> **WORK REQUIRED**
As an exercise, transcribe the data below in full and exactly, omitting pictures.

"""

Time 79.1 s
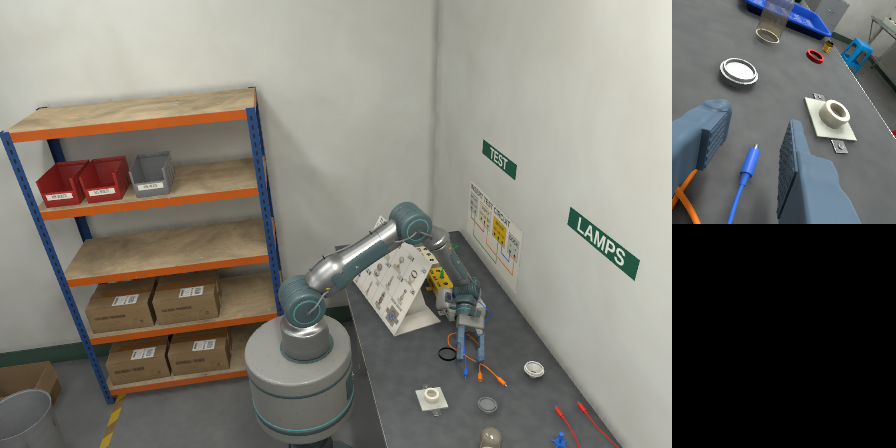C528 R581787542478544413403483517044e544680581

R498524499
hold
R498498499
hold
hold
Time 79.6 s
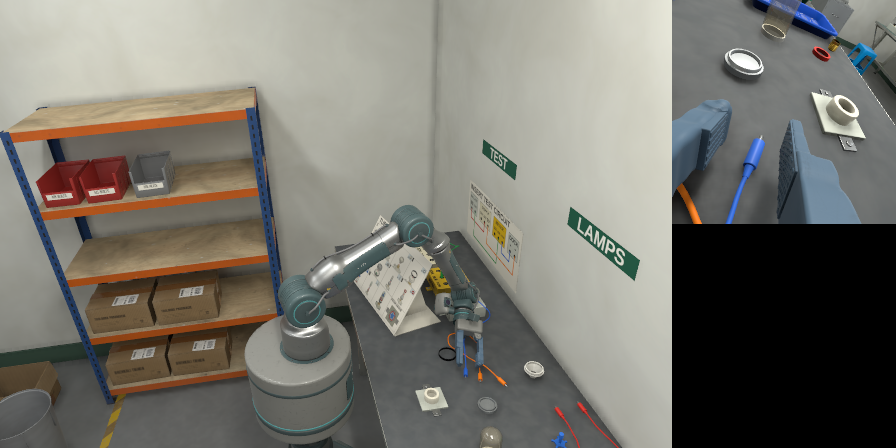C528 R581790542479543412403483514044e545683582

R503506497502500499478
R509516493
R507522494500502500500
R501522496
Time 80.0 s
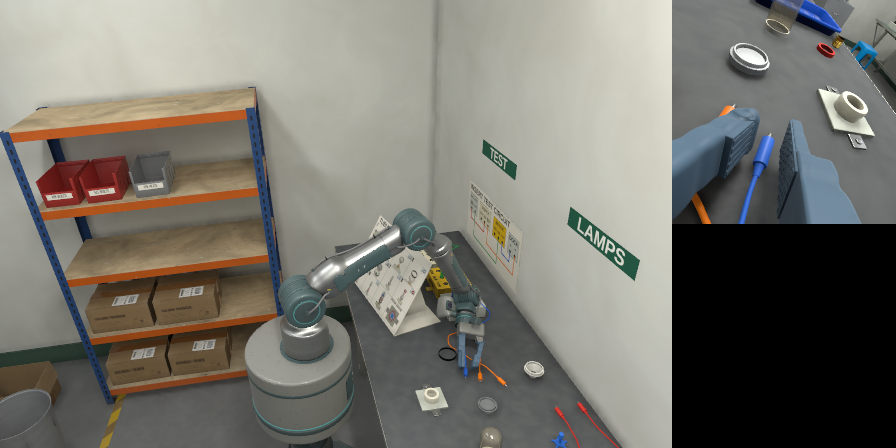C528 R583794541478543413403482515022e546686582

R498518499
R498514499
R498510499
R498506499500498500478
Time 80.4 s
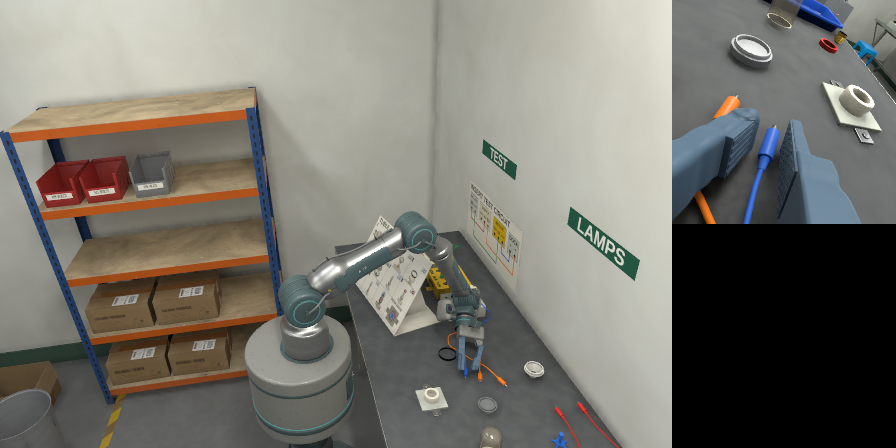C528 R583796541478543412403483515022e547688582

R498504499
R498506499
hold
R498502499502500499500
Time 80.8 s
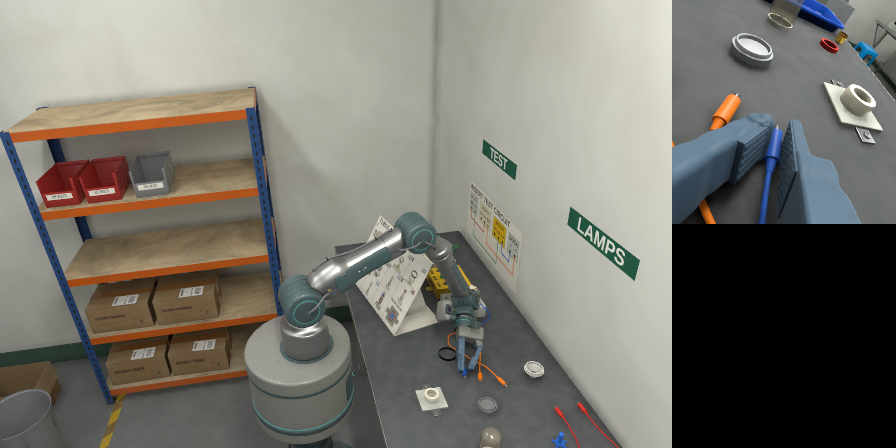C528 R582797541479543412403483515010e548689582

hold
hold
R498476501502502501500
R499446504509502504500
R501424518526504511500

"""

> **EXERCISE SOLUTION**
Time 79.1 s
C528 R581787542478544413403483517044e544680581

R498524499
hold
R498498499
hold
hold
Time 79.6 s
C528 R581790542479543412403483514044e545683582

R503506497502500499478
R509516493
R507522494500502500500
R501522496
Time 80.0 s
C528 R583794541478543413403482515022e546686582

R498518499
R498514499
R498510499
R498506499500498500478
Time 80.4 s
C528 R583796541478543412403483515022e547688582

R498504499
R498506499
hold
R498502499502500499500
Time 80.8 s
C528 R582797541479543412403483515010e548689582

hold
hold
R498476501502502501500
R499446504509502504500
R501424518526504511500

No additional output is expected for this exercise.